TildeOpen LLM: Leveraging Curriculum Learning to Achieve Equitable Language Representation

This paper introduces TildeOpen LLM, a 30-billion-parameter open-weight model that achieves superior performance across 34 European languages, particularly for low-resource groups, by employing curriculum learning and dataset upsampling to address data imbalances without requiring increased computational resources.

Toms Bergmanis, Martins Kronis, Ingus J\=anis Pretkalninš, D\=avis Nicmanis, Jelizaveta Jelinska, Roberts Rozis, Rinalds V\=iksna, M\=arcis Pinnis

Published Tue, 10 Ma
📖 5 min read🧠 Deep dive

Imagine you are building a giant, super-smart library that can speak 34 different European languages. The goal of this paper is to fix a huge problem: most of these "smart libraries" (called Large Language Models or LLMs) are like snobs. They speak English perfectly, and they speak big languages like French or German well, but they stumble over smaller languages like Latvian, Estonian, or Lithuanian.

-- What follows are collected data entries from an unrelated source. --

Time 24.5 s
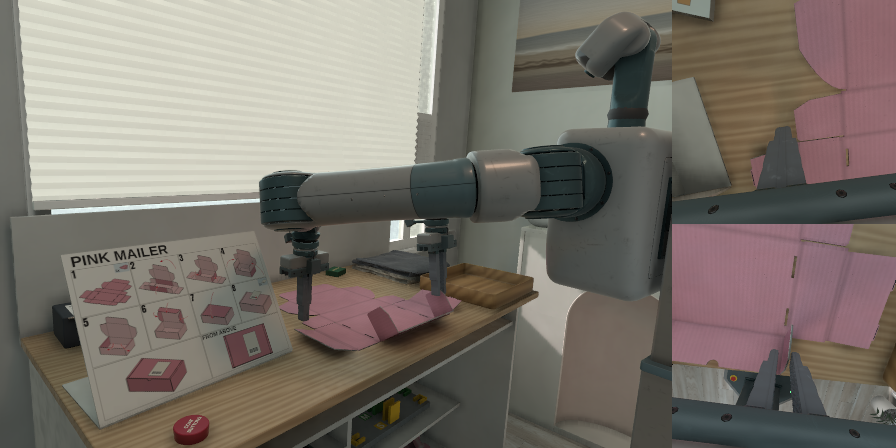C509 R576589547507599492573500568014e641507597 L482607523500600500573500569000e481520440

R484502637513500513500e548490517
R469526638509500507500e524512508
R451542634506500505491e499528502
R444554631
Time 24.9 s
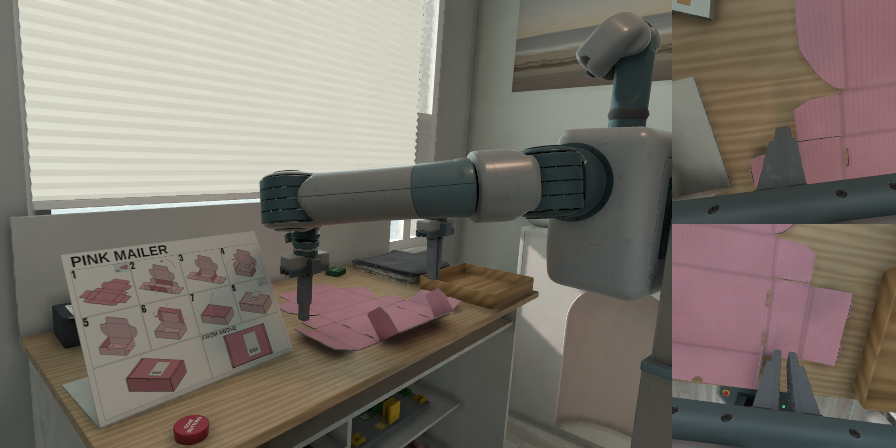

Why? Because the internet is mostly written in English. When you train a robot to learn by reading the web, it ends up reading 90% English and only a tiny bit of everything else. It's like trying to learn to cook by only reading Italian recipes; you'll become an Italian chef, but you'll have no idea how to make a traditional Latvian rye bread.

Here is how the team at Tilde (a Latvian tech company) built TildeOpen, a new library that treats every language with equal respect, using a few clever tricks.

1. The "Fairness" Dictionary (The Tokenizer)

First, they had to build a dictionary. In AI, words are chopped up into tiny pieces called "tokens."

  • The Problem: In standard dictionaries, a simple sentence in English might take 5 tokens, but the same sentence in Estonian might take 15 tokens. This makes the AI "stutter" and spend too much brainpower just to say a few words in smaller languages.
  • The Fix: They redesigned the dictionary so that a sentence in Latvian takes roughly the same number of tokens as a sentence in English. It's like giving everyone the same size shoe, regardless of their foot shape, so everyone can run at the same speed.

2. The "Curriculum" School Schedule (Training Strategy)

This is the paper's biggest innovation. Usually, AI training is like a chaotic buffet where the AI eats whatever is on the table. Since there is way more English food, the AI eats mostly English.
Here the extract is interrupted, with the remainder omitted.